Why Polyglot Makes Sense

The reality: Your Spring Boot application handles millions of transactions daily. Your data scientists just built a sophisticated recommendation model in PyTorch. You need both working together.

Monoglot limitations:

Pure Java misses Python’s ML ecosystem richness
Pure Python struggles with enterprise requirements—complex transactions, strict typing, mature frameworks
Microservices for everything adds latency and operational overhead

Polyglot advantages:

Use each language for its strengths
Preserve existing investments
Enable parallel development—Java and Python teams work independently

Approach 1: JNI and Native Calls

Java Native Interface lets Java code call native libraries directly. Python can compile to native code using tools like Cython, creating a direct bridge.

When to use: Maximum performance, minimal latency, tight coupling needed.

Java calling Python via JNI (using JPype):

First, add the dependency:

<dependency>
    <groupId>org.jpype</groupId>
    <artifactId>jpype</artifactId>
    <version>1.4.1</version>
</dependency>

Java implementation:

import org.jpype.JPype;
import org.jpype.JPypeContext;

public class PythonBridge {
    private JPypeContext context;
    
    public PythonBridge() {
        context = JPype.startJVM();
    }
    
    public double[] runPrediction(double[] features) {
        try {
            // Import Python module
            var py = context.importModule("builtins");
            var module = py.getAttr("__import__")
                .call("ml_model");
            
            // Call Python function
            var predictor = module.getAttr("predict");
            var result = predictor.call(features);
            
            // Convert result back to Java
            return (double[]) result.getValue();
            
        } catch (Exception e) {
            throw new RuntimeException("Prediction failed", e);
        }
    }
    
    public void cleanup() {
        JPype.shutdownJVM();
    }
}

Usage in Spring service:

@Service
public class RecommendationService {
    private final PythonBridge bridge;
    
    public RecommendationService() {
        this.bridge = new PythonBridge();
    }
    
    public List<Product> getRecommendations(User user) {
        double[] userFeatures = extractFeatures(user);
        double[] scores = bridge.runPrediction(userFeatures);
        
        return Arrays.stream(scores)
            .mapToObj(score -> findProductByScore(score))
            .collect(Collectors.toList());
    }
    
    private double[] extractFeatures(User user) {
        return new double[]{
            user.getAge(),
            user.getPurchaseHistory().size(),
            user.getAverageOrderValue(),
            user.getDaysSinceLastPurchase()
        };
    }
}

Trade-offs:

Pros: Fast, in-process, no network overhead
Cons: Complex setup, version compatibility issues, debugging difficulties, JVM crashes affect entire app

Approach 2: REST APIs for Loose Coupling

The most common pattern: Python services expose REST endpoints, Java services consume them.

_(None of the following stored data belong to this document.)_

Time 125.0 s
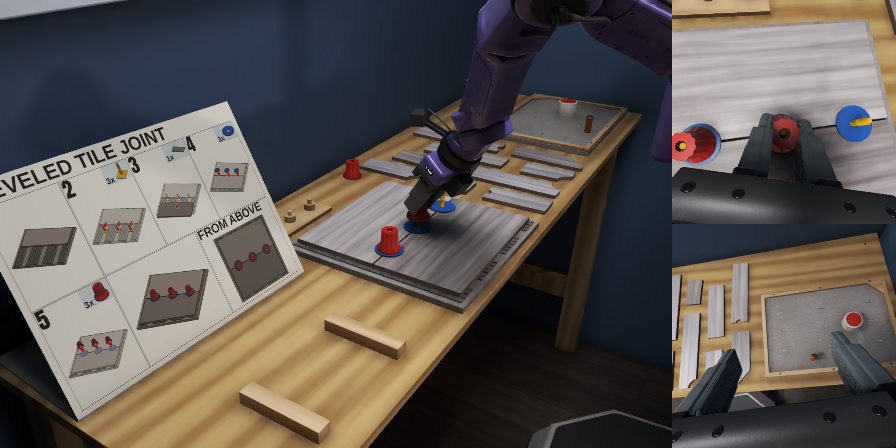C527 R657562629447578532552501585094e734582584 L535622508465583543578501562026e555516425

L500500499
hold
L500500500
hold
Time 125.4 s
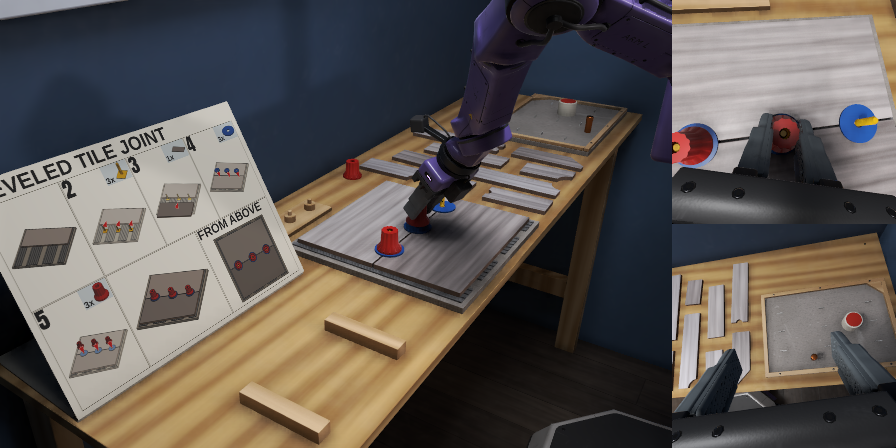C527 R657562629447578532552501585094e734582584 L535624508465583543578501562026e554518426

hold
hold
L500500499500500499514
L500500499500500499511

When to use: Need independence, separate deployment cycles, scalability requirements differ.

Python service (Flask example):

from flask import Flask, request, jsonify
import numpy as np
import joblib

app = Flask(__name__)
model = joblib.load('recommendation_model.pkl')

@app.route('/predict', methods=['POST'])
def predict():
    data = request.get_json()
    features = np.array(data['features']).reshape(1, -1)
    predictions = model.predict_proba(features)[0]
    
    return jsonify({
        'predictions': predictions.tolist(),
        'model_version': '1.2.0'
    })

if __name__ == '__main__':
    app.run(host='0.0.0.0', port=5000)

Java client (using Spring RestTemplate):

@Service
public class MLPredictionClient {
    private final RestTemplate restTemplate;
    private final String mlServiceUrl;
    
    public MLPredictionClient(
            RestTemplateBuilder builder,
            @Value("${ml.service.url}") String mlServiceUrl) {
        this.restTemplate = builder
            .setConnectTimeout(Duration.ofSeconds(5))
            .setReadTimeout(Duration.ofSeconds(10))
            .build();
        this.mlServiceUrl = mlServiceUrl;
    }
    
    public PredictionResponse predict(double[] features) {
        PredictionRequest request = new PredictionRequest(features);
        
        try {
            ResponseEntity response = 
                restTemplate.postForEntity(
                    mlServiceUrl + "/predict",
                    request,
                    PredictionResponse.class
                );
            
            return response.getBody();
            
        } catch (RestClientException e) {
            log.error("ML service call failed", e);
            return fallbackPrediction();
        }
    }
    
    private PredictionResponse fallbackPrediction() {
        // Return cached or default predictions
        return new PredictionResponse(
            new double[]{0.5, 0.3, 0.2},
            "fallback"
        );
    }
}

record PredictionRequest(double[] features) {}
record PredictionResponse(double[] predictions, String modelVersion) {}

Production patterns:

@Configuration
public class MLClientConfig {
    
    @Bean
    public RestTemplate mlRestTemplate(RestTemplateBuilder builder) {
        return builder
            .setConnectTimeout(Duration.ofSeconds(5))
            .setReadTimeout(Duration.ofSeconds(10))
            .interceptors(new MLServiceInterceptor())
            .errorHandler(new MLServiceErrorHandler())
            .build();
    }
}

// Circuit breaker pattern
@Service
public class ResilientMLService {
    private final MLPredictionClient client;
    private final CircuitBreaker circuitBreaker;
    
    @CircuitBreaker(name = "mlService", fallbackMethod = "fallbackPredict")
    public PredictionResponse predict(double[] features) {
        return client.predict(features);
    }
    
    private PredictionResponse fallbackPredict(
            double[] features, 
            Exception e) {
        log.warn("Using fallback predictions due to: {}", 
            e.getMessage());
        return getCachedPrediction(features);
    }
}

Trade-offs:

Pros: Language independence, separate scaling, easier debugging, clear boundaries
Cons: Network latency (5-50ms typical), serialization overhead, requires service discovery/management

Approach 3: gRPC for High Performance

When REST is too slow but you need loose coupling, gRPC delivers binary protocols with strong typing.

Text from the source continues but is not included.